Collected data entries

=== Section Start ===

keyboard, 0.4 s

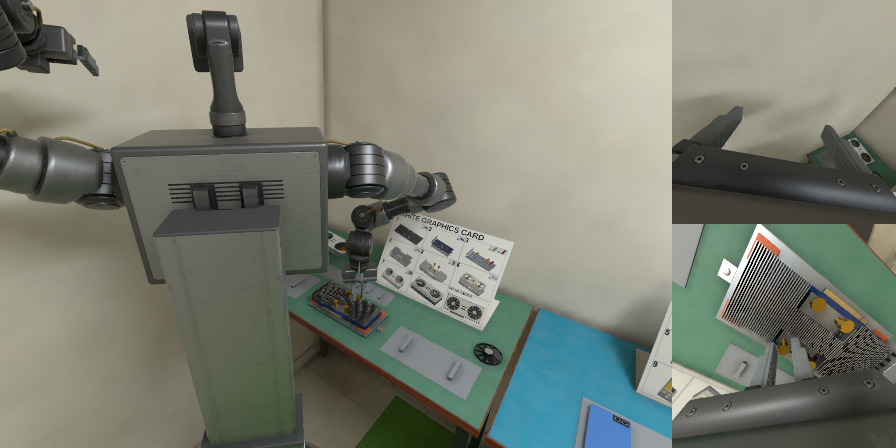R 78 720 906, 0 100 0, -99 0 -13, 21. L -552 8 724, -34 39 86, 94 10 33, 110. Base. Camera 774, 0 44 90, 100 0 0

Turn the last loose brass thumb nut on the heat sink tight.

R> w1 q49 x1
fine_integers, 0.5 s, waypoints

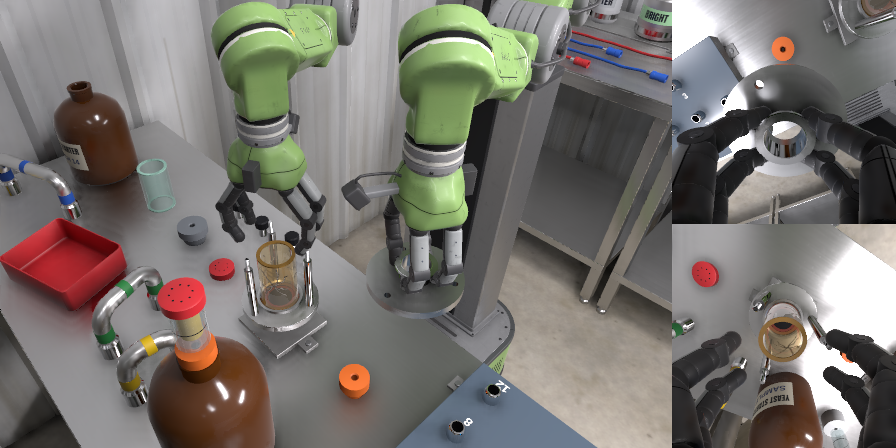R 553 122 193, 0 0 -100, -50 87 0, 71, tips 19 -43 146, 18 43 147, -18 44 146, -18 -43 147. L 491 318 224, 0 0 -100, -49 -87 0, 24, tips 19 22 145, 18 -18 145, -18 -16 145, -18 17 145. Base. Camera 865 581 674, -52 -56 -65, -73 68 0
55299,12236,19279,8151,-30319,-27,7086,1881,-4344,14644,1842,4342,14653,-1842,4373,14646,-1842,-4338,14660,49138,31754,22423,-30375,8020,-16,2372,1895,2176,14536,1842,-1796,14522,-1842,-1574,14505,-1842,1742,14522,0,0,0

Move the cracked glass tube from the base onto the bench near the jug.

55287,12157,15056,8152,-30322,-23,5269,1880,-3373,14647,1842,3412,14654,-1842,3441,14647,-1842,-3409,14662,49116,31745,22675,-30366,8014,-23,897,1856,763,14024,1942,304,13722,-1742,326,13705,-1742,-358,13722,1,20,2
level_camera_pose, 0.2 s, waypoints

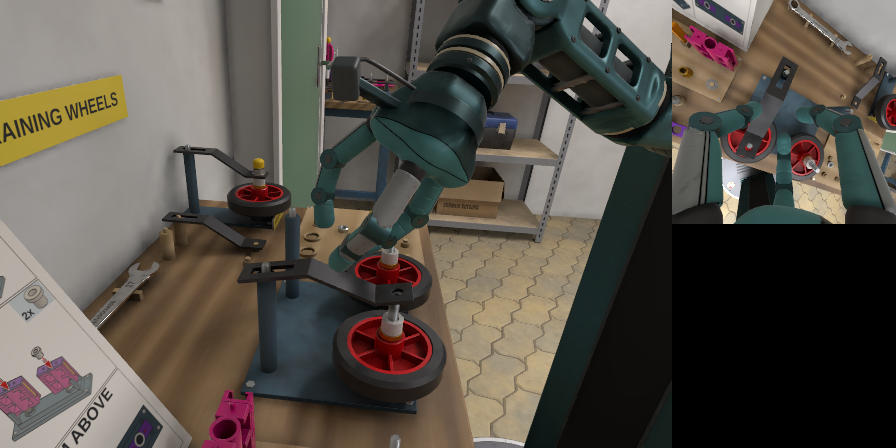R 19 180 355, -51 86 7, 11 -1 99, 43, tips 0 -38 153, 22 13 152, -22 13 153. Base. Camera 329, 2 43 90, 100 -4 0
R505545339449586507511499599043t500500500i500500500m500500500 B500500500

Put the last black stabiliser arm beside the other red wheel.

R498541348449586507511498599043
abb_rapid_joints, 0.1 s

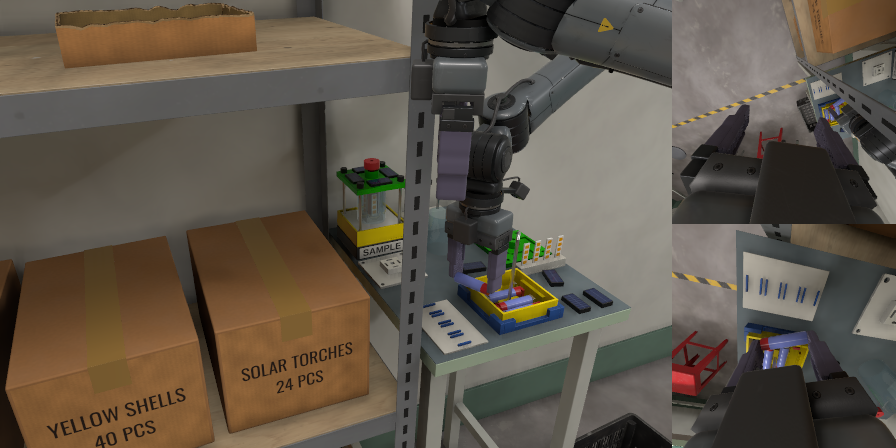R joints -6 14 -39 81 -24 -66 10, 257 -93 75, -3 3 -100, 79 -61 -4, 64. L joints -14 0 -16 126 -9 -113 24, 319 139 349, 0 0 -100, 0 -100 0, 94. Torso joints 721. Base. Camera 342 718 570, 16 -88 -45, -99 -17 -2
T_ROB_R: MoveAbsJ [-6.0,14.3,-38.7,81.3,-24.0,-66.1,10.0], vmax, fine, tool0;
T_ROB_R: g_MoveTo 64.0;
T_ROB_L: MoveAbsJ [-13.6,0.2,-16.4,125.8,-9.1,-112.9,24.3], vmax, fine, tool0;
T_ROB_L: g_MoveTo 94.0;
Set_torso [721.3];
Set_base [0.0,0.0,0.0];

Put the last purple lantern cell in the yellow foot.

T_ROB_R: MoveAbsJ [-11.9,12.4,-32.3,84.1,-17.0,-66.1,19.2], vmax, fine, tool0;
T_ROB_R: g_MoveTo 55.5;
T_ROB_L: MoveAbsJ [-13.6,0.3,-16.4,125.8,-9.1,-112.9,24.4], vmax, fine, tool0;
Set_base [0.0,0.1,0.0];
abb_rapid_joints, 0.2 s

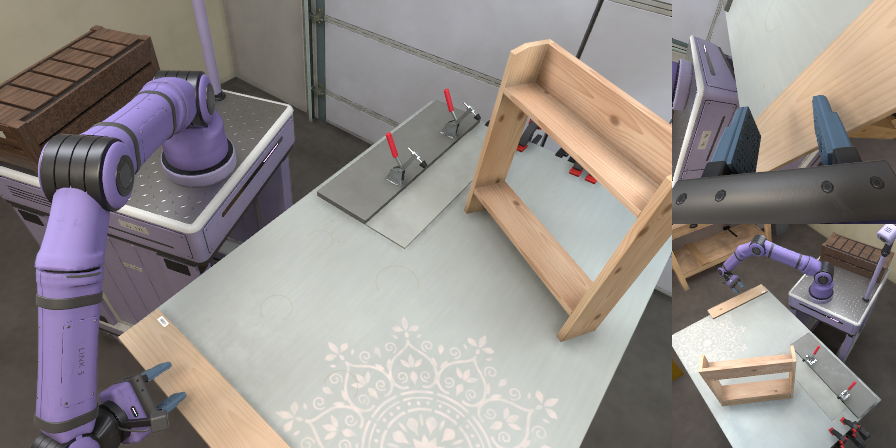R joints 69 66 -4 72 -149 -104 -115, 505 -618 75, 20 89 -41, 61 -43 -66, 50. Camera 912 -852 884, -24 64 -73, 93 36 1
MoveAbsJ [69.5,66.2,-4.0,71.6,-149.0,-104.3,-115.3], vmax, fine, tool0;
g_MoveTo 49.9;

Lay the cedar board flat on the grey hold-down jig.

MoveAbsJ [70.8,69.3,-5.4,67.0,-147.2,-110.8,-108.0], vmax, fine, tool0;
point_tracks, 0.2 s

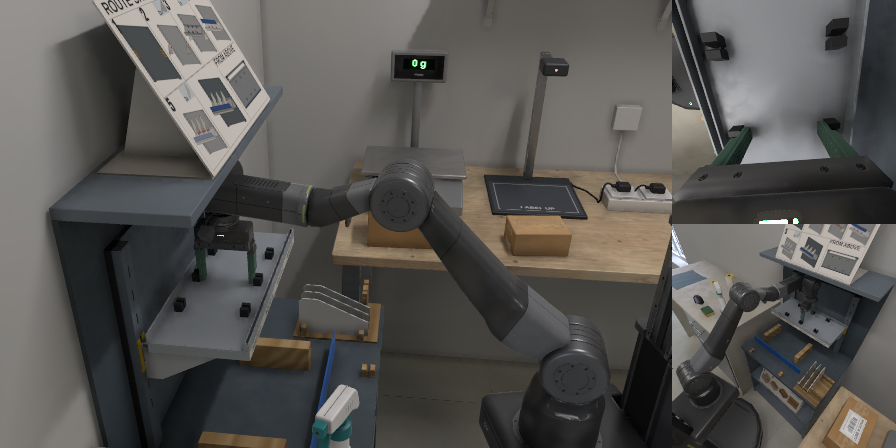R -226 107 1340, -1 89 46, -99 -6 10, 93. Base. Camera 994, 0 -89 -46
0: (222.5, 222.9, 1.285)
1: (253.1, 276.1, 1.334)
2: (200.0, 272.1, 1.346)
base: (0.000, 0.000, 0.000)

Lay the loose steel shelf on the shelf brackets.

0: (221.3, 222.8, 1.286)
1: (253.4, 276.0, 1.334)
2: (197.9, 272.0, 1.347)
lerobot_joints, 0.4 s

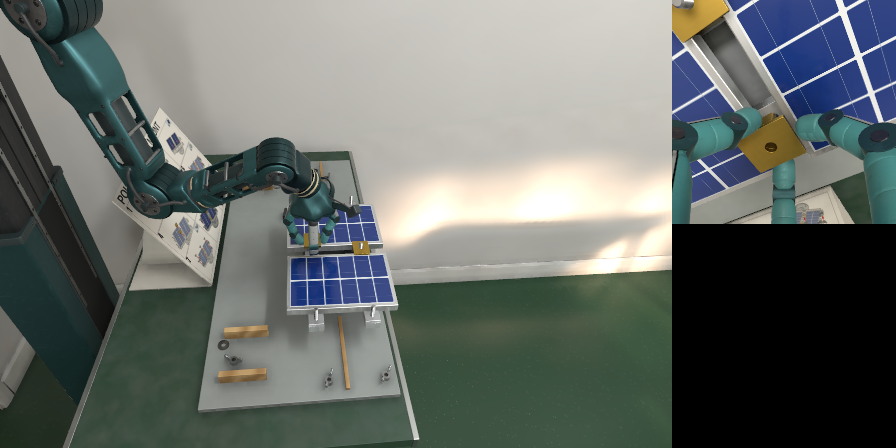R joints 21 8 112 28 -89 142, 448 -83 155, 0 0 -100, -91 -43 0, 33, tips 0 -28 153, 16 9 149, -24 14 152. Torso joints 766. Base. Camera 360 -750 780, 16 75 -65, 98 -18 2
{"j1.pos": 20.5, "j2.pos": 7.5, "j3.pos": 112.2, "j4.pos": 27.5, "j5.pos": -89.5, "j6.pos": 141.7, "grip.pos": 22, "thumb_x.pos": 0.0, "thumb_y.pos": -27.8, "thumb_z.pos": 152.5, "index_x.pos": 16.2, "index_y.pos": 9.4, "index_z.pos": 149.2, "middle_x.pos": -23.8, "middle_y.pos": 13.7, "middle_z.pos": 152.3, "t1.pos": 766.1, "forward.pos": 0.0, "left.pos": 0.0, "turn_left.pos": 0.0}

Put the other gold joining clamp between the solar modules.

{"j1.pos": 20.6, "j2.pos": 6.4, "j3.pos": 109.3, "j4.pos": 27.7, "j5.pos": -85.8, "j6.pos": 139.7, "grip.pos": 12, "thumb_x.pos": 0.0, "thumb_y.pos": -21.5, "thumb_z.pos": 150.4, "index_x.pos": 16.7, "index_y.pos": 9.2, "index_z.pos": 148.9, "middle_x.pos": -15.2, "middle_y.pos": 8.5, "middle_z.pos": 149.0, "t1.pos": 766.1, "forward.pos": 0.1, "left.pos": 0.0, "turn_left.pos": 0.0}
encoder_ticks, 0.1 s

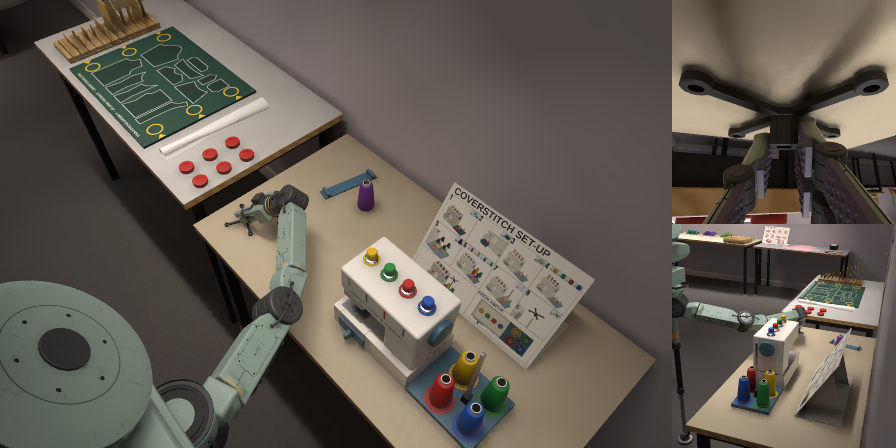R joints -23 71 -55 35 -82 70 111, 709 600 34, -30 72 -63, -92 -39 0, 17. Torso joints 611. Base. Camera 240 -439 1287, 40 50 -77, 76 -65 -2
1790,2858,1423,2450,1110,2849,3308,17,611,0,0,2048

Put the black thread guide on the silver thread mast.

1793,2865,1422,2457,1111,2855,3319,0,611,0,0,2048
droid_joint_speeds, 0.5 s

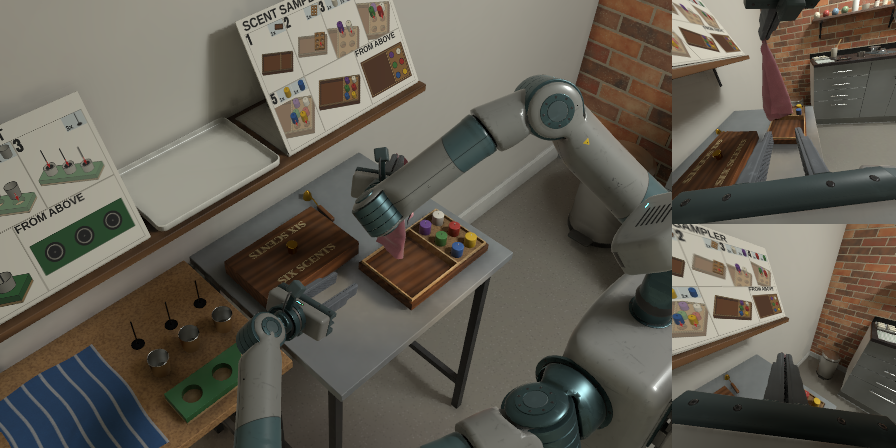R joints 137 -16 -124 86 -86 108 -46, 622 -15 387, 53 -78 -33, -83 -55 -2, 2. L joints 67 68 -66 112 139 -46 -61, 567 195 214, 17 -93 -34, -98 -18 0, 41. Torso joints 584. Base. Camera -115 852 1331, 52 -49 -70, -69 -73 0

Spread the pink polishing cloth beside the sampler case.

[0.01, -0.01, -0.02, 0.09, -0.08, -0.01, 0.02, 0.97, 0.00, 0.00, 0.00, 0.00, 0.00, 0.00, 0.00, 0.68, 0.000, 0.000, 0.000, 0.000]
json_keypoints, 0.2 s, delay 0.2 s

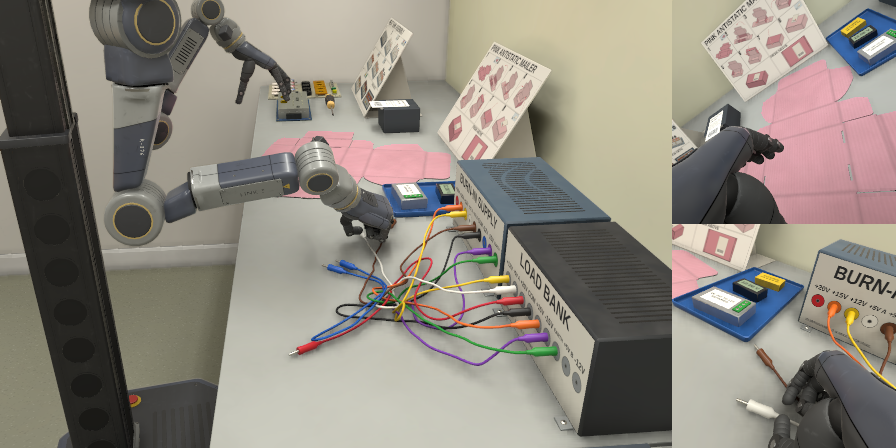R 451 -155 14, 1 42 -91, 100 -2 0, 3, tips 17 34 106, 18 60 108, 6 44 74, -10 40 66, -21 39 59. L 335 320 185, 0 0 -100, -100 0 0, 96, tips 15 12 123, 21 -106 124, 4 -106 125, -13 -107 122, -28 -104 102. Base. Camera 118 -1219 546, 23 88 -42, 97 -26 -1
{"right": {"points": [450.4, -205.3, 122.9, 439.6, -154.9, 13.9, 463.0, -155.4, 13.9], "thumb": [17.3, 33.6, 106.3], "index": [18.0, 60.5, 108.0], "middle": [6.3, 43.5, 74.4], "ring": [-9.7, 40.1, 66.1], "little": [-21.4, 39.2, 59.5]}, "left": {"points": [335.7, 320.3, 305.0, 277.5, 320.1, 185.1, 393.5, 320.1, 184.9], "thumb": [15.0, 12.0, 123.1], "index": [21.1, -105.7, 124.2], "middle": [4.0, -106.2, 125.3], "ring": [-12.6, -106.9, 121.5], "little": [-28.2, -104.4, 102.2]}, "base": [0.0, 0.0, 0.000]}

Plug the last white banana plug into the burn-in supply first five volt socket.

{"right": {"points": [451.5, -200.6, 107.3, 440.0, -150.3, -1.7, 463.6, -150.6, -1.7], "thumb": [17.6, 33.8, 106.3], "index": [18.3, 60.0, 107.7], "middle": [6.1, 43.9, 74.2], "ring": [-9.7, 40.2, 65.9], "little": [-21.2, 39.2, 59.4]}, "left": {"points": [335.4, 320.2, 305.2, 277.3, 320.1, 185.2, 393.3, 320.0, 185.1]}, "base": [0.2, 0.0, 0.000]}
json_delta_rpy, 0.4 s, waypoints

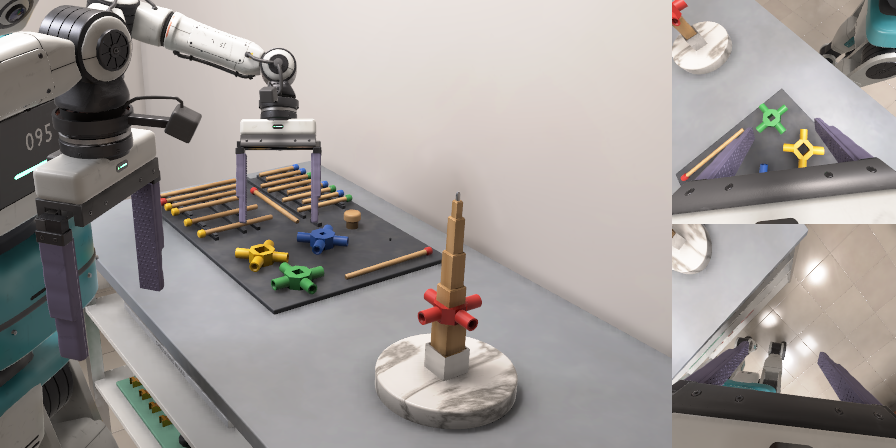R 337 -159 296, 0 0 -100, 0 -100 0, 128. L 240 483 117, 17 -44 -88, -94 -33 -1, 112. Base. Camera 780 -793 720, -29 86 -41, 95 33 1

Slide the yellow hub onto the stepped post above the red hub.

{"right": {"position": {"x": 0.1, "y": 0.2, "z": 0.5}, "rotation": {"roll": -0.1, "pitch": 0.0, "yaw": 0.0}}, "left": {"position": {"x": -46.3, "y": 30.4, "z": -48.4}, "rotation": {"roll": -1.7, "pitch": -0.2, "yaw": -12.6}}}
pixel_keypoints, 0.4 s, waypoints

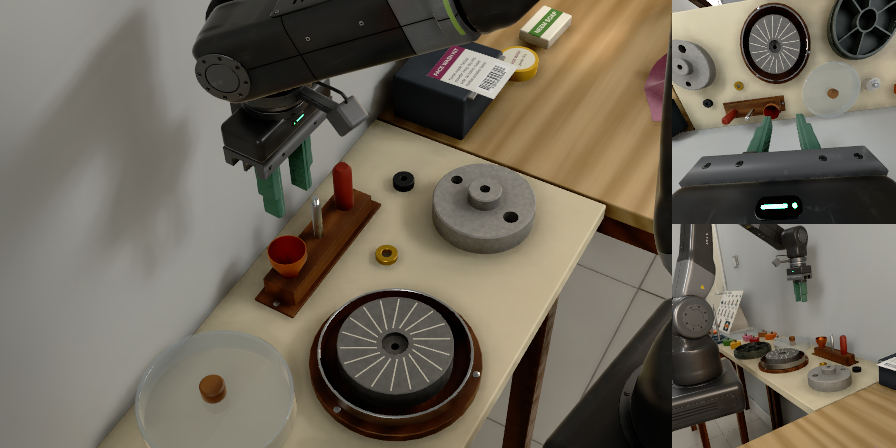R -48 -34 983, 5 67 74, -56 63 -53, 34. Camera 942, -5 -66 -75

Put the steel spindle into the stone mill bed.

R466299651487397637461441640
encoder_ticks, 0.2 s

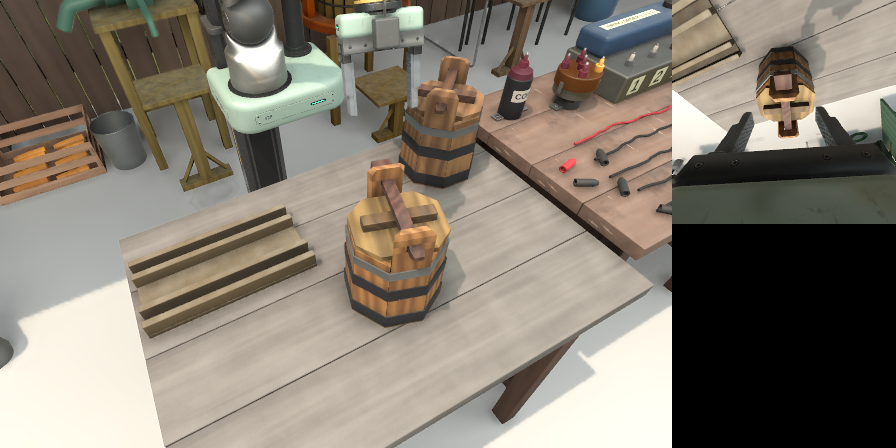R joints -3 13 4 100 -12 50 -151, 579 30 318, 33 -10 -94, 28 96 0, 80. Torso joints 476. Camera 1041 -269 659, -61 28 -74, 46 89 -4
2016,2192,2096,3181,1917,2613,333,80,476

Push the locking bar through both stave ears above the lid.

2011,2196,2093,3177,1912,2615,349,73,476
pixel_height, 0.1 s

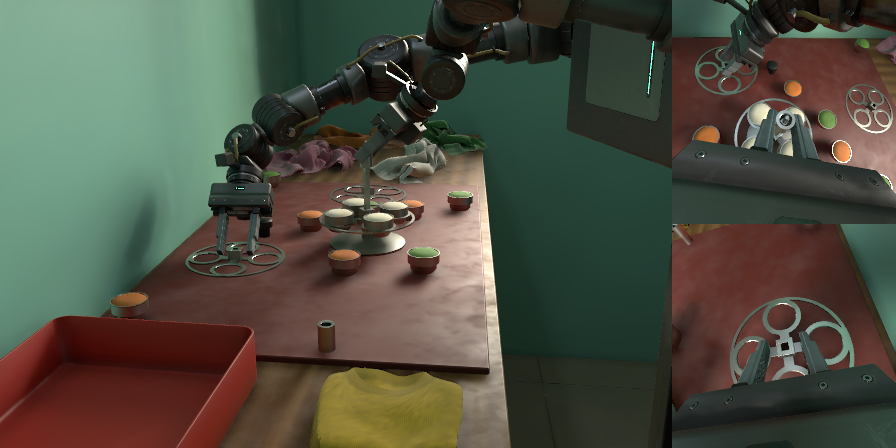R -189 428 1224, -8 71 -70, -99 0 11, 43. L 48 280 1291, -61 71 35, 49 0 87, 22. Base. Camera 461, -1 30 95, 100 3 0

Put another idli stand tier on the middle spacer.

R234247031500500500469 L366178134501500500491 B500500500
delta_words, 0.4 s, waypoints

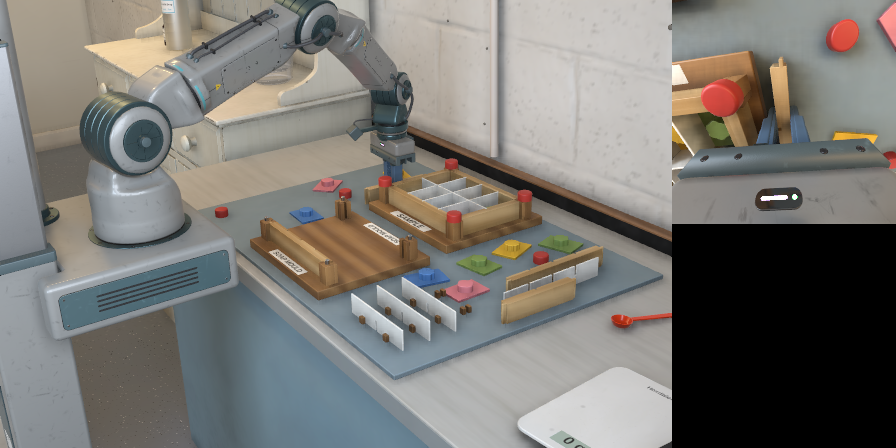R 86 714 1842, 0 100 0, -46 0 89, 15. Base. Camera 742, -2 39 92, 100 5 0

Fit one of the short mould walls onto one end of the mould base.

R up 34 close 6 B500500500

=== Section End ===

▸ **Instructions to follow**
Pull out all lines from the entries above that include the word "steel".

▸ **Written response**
Lay the loose steel shelf on the shelf brackets.
Put the steel spindle into the stone mill bed.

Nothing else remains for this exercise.